OKLAHOMA CITY (Oct. 16, 2024) — Attorney General Gentner Drummond on Tuesday asked the U.S. Supreme Court to review an appellate court’s decision upholding the Biden Administration’s suspension of a family planning grant that Oklahoma has received for more than 40 years.
After the landmark Supreme Court decision overturning Roe v. Wade, Oklahoma declined to provide abortion referrals under Title X, which itself prohibits Title X funds from being used for abortion. However, the Biden-Harris Administration decided to deny millions of dollars in funding to the Oklahoma State Department of Health solely because of Oklahoma’s refusal, and instead gave the Title X grant money to pro-abortion groups.
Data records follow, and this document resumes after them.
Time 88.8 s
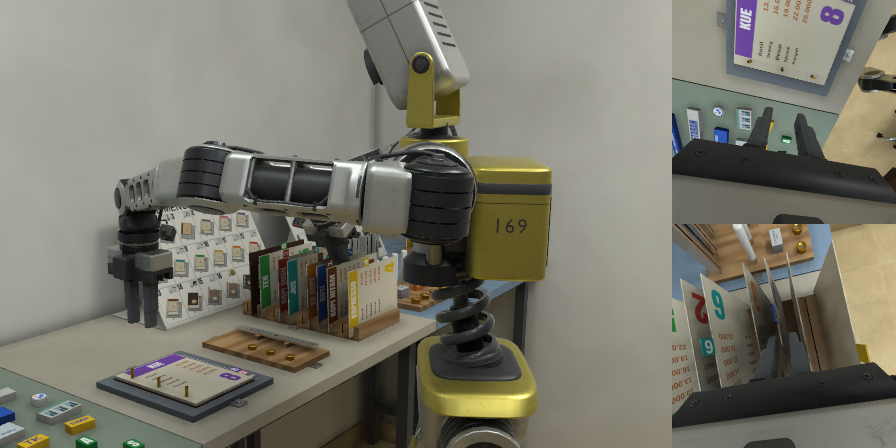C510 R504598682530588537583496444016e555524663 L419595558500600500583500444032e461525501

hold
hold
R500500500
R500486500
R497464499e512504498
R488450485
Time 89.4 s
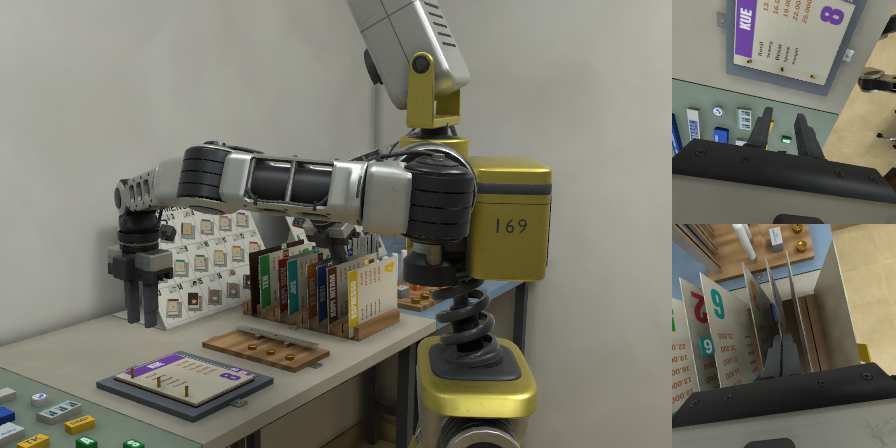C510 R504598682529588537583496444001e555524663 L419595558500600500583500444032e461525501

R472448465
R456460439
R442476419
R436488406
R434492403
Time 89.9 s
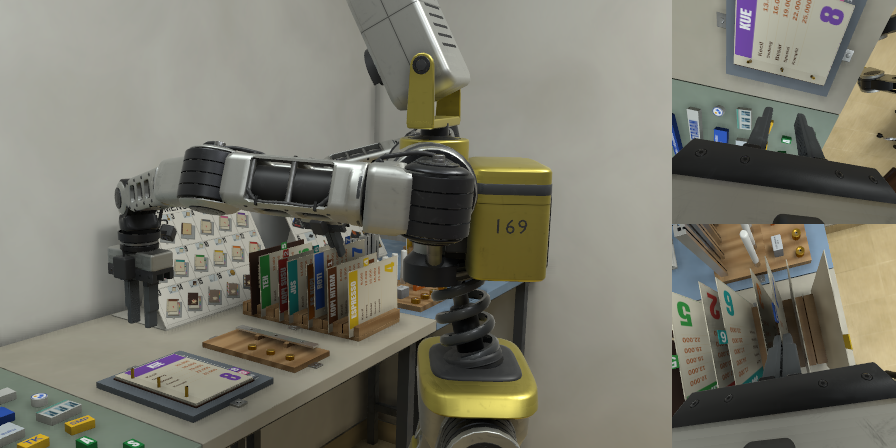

In July, the U.S. Court of Appeals for the Tenth Circuit sided with the Biden-Harris Administration, ruling incorrectly that – despite clear mandates protecting Oklahoma’s decision in federal law – the federal government was not required to award grant funding to a state health department that does not offer abortion referrals.
In the petition for a writ of certiorari, Drummond wrote that the federal government’s expansive claim that it can force unwilling states to provide abortion referrals under Title X is “remarkably wrong” and “unacceptably shifts legislative power to the executive branch.” He also pointed out that the Supreme Court “has time and again granted certiorari to protect conscientious objectors and the like from federal overreach,” and urged the Court to do so here as well.
He said the suspension of grant funds risks hurting Oklahomans who are in desperate need of healthcare services such as cancer screening, breast exams, depression screening and pregnancy prevention.
“Oklahomans have depended upon these services for decades,” Drummond said. “Just because Oklahoma’s state policies clash with the liberal Biden-Harris agenda does not mean our people should be denied healthcare, particularly when federal law makes it clear that Title X cannot be used for abortion.”
Drummond is asking the justices to grant certiorari for two key reasons. First, the Tenth Circuit did not comply with Supreme Court precedents and split with multiple circuits by claiming that mere regulations can provide clarity that is otherwise lacking in a Spending Clause statute. In addition, the Weldon Amendment prohibits the federal government from discriminating against a state health department that declines to give abortion referrals.